NC_000913.3 RefSeq CDS 3720049 3720261 . + 0 ID=cds-NP_418012.1;Parent=gene-b3556;Dbxref=UniProtKB/Swiss-Prot:P0A9X9,GenBank:NP_418012.1,ASAP:ABE-0011616,ECOCYC:EG10166,GeneID:948070;Name=NP_418012.1;gbkey=CDS;gene=cspA;locus_tag=b3556;orig_transcript_id=gnl|b3556|mrna.NP_418012;product=cold shock protein CspA;protein_id=NP_418012.1;transl_table=11
Can check with this command
grep -m 10 "locus_tag=" GCF_Patellavulgata_genomic.gff
Header lines that start with the "#" are:
"CDS" appear in the 3rd column: NC_065879.2 Gnomon CDS 203736 203756 . - 0 ID=cds-XP_050401805.1;Parent=rna-XM_050545848.1;Dbxref=GeneID:126818000,GenBank:XP_050401805.1;Name=XP _050401805.1;gbkey=CDS;gene=LOC126818000;product=serine/threonine-protein kinase 26 isoform X8;protein_id=XP_050401805.1 NC_065879.2 Gnomon CDS 198056 198289 . - 0 ID=cds-XP_050401805.1;Parent=rna-XM_050545848.1;Dbxref=GeneID:126818000,GenBank:XP_050401805.1;Name=XP _050401805.1;gbkey=CDS;gene=LOC126818000;product=serine/threonine-protein kinase 26 isoform X8;protein_id=XP_050401805.1 NC_065879.2 Gnomon CDS 195530 195695 . - 0 ID=cds-XP_050401805.1;Parent=rna-XM_050545848.1;Dbxref=GeneID:126818000,GenBank:XP_050401805.1;Name=XP _050401805.1;gbkey=CDS;gene=LOC126818000;product=serine/threonine-protein kinase 26 isoform X8;protein_id=XP_050401805.1
The GFF file does not contain "locus_tag=", but it contains "ID=gene-"
Hello,
I also have a problem with the error : ''Error feature table file missing". I tried to apply all the advices you provided here such as :
-add 'GCF_' prefix and 'genomic.gff' suffix on gff files (example for one of my file : GCF_Homo_sapiens.GRCh38.110_genomic.gff )
-use branch version ('2024 version' according to the second line of the code)
-my input text files is named 'input.txt' and contains gff files name with prefix removed, like this : 'GCF_Homo_sapiens.GRCh38.110'
Finally, that's how my command looks like : $myspace/scripts/all_Orthorefine/OrthoRefine_gff_compatible/orthorefine.exe --input input.txt --OF_file $myspace/data/Orthorefine/test/OrthoFinder/Results_mai30/Phylogenetic_Hierarchical_Orthogroups/N0.tsv --window_size 8 --synteny_ratio 0.5
Thanks in advance for your help.
@SamLlm If the data is publicly available (can be downloaded from NCBI or elsewhere), post the input.txt contents (the genome accessions) or send it to me in an email. If not, let me know and I'll find a way to safely share it. I was trying to troubleshoot this with gff files I obtained from NCBI, but have been unable to recreate the error.

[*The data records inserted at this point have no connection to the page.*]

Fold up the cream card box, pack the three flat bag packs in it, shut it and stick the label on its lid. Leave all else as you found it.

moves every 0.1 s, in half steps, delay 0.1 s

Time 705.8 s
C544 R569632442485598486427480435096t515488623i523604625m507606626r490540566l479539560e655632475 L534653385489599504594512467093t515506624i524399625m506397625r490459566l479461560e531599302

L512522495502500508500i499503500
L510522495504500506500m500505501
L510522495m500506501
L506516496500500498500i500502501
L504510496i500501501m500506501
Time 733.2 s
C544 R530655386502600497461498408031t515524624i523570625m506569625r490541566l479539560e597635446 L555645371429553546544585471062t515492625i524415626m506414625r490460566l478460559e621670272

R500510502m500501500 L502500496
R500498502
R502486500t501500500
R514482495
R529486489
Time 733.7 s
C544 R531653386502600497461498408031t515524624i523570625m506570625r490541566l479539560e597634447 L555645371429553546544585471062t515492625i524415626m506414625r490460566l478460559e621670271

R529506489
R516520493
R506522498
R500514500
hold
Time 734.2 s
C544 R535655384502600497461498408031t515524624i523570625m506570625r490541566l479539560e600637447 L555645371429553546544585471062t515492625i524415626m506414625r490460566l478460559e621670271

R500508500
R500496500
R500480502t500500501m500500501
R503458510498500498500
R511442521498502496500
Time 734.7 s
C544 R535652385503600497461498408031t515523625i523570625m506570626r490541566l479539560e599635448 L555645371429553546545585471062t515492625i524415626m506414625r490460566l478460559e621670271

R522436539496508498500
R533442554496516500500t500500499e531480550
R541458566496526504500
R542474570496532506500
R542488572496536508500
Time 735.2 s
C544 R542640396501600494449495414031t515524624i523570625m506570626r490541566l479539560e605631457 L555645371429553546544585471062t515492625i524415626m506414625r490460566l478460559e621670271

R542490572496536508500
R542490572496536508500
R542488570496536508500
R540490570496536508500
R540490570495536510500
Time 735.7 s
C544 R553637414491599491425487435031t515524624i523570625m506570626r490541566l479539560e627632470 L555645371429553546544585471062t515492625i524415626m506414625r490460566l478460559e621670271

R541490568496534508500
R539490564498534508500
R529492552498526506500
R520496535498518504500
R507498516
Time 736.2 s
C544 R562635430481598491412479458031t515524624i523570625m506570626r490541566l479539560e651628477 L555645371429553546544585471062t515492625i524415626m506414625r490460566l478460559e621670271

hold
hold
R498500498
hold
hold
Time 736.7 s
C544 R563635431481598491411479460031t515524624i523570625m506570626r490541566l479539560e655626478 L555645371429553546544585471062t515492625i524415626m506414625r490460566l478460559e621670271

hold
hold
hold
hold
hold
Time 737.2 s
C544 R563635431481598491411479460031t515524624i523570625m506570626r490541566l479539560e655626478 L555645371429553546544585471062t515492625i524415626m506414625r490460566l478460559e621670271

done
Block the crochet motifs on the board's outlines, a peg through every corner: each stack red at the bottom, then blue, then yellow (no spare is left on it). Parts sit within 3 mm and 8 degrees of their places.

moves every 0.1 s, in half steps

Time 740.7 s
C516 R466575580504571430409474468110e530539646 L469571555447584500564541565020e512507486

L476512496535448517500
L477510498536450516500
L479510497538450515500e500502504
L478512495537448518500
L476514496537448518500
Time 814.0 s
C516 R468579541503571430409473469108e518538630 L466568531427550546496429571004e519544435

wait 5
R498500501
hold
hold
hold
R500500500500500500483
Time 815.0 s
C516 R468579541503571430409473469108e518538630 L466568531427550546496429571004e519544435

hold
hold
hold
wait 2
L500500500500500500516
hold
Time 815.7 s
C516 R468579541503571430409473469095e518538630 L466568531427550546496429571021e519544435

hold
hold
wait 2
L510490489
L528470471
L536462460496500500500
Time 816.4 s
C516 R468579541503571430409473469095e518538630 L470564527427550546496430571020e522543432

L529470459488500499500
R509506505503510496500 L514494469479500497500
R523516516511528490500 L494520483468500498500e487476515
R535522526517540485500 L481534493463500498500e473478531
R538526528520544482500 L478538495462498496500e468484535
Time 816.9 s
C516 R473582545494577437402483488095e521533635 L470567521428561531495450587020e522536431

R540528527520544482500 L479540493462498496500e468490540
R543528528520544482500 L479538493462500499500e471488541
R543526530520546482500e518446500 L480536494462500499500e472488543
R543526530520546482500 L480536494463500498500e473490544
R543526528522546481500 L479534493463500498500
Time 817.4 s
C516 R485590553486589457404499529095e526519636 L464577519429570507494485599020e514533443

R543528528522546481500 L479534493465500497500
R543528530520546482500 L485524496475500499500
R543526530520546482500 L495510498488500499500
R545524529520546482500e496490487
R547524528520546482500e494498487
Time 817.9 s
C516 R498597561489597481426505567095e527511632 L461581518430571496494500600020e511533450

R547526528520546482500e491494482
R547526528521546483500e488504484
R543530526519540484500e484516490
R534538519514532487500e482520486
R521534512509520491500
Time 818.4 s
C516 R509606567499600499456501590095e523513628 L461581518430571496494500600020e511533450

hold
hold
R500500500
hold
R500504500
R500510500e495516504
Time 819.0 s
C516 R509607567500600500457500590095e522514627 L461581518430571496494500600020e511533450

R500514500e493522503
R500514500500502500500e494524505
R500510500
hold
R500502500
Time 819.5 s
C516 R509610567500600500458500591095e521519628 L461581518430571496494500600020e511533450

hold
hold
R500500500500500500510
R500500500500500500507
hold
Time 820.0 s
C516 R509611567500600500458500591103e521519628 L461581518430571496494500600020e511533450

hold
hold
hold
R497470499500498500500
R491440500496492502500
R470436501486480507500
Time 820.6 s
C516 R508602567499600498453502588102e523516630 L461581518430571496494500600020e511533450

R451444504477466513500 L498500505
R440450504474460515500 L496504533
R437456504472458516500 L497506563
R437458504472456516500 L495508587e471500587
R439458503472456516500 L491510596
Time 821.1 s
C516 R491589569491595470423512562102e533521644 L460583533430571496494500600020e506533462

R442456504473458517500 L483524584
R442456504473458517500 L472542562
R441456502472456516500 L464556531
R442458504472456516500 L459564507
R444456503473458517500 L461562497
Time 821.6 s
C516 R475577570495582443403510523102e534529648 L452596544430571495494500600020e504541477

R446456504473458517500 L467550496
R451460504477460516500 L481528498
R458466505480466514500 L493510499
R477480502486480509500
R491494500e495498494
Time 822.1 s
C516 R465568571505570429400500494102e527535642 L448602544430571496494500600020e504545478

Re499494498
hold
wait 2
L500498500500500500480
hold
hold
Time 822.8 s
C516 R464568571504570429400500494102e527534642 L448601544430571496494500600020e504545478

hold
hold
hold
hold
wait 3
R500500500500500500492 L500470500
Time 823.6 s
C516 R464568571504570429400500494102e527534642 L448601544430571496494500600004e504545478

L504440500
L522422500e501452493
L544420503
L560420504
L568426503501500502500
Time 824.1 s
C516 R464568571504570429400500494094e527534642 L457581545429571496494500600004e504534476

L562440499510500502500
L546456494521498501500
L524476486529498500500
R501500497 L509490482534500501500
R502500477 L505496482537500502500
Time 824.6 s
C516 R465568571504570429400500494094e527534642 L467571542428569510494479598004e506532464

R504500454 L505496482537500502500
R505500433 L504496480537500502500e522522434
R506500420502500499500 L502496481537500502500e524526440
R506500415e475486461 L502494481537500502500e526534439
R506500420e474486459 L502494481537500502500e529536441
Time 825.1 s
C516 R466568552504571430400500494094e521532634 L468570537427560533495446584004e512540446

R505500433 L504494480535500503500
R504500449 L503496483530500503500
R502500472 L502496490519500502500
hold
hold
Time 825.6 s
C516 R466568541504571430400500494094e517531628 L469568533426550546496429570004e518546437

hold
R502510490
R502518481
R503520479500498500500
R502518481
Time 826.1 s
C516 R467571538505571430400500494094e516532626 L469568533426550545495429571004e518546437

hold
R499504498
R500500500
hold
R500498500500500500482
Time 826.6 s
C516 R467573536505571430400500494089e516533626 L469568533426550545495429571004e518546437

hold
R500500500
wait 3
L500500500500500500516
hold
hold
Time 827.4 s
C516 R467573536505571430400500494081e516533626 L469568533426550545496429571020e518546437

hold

@ZhaoyanZhong I believe I have a fix; however, I need to test it. I'm also working on editing the isoform removal script for gff files as the redundant information will cause OrthoRefine to work less accurately.
@jl02142 yes I would like to send it to you because it is not available on NCBI. Can you provide me an email I could send it to ?
jmludwig@uga.edu
As an update on the "Error feature table file missing",
The file names need a certain format for OrthoRefine to pattern match against. For example, if you are using human and mouse the input file would be:
GCF_Homo.sapiens
GCF_Mus.musculus
and the files in the directory would be named:
GCF_Homo.sapiens_GRCh38.pep.all.fa
GCF_Mus.musculus_GRCm39.pep.all.fa
GCF_Mus.musculus_GRCm39.112.genomic.gff
GCF_Homo.sapiens_GRCh38.112.genomic.gff
The pattern needs to be GCF**.genomic.gff where all the text before the second underscore needs to be the text in the input file.
I've pushed an update to OrthoRefine.cpp on the test branch that will resolve some issues.
If "locus_tag" is not present in GFF file, try "Name" and then try "protein_id" instead. Handle if some fields in the GFF have "cds:" which prevented pattern matching.
Thankyou for building the new tool to complement Orthofinder. The features are currently required in NCBI feature format. Is it possible to implement a feature to use a local GFF file instead as an input? This would be very useful for newly in-house annotated genomes.